Revenue for the full year amounted to A$2.45bn (€1.56bn/US$1.89bn), which represents a jump of 15.3% on the A$2.13bn generated in the previous year.
Earnings before interest, tax, depreciation and amortisation (EBITDA) also hiked 24.2% year-on-year to A$1bn, with an increased margin of 40.8%.
Meanwhile, net profit after tax climbed 41.3% to A$495.1m, while net profit after tax and before amortisation of acquired intangibles jumped 36% to A$543m.
Aristocrat was also able to cut net debt cash by 35.1% to A$652.3m, while total dividend per share at year-end stood at 34 cents, up 36% on 25 cents at the end of the previous 12 months.
Trevor Croker, chief executive and managing director of Aristocrat, said: “Aristocrat delivered high quality results over the 2017 fiscal year, against a backdrop of mostly flat markets and increasing competitive pressure.
“Industry leading content, hardware and technology, coupled with effective execution focused on our highest value opportunities once again underpinned our performance.
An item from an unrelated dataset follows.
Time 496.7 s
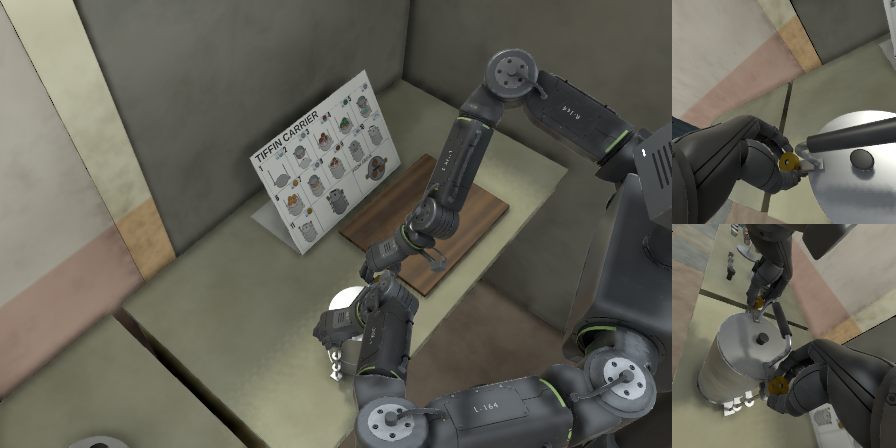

“Further growth in our core recurring revenue segments of gaming operations and digital social casino was particularly pleasing, with 52% of group revenues deriving from recurring sources during the year as well as growth in outright sales over the period.
“This represents further progress in ensuring Aristocrat delivers sustainable returns and cashflow over time, consistent with our strategy and shareholders’ interests.”
The results come as Aristocrat this week also entered into a binding agreement to acquire social gaming company Big Fish Games for $990m.
Subject to customary completion adjustments, the all-cash deal will see Big Fish operate as a standalone business alongside Aristocrat’s Product Madness and Plarium, the latter of which it recently acquired in a deal worth $500m.
Aristocrat expects the latest transaction to go through in the first quarter of next year.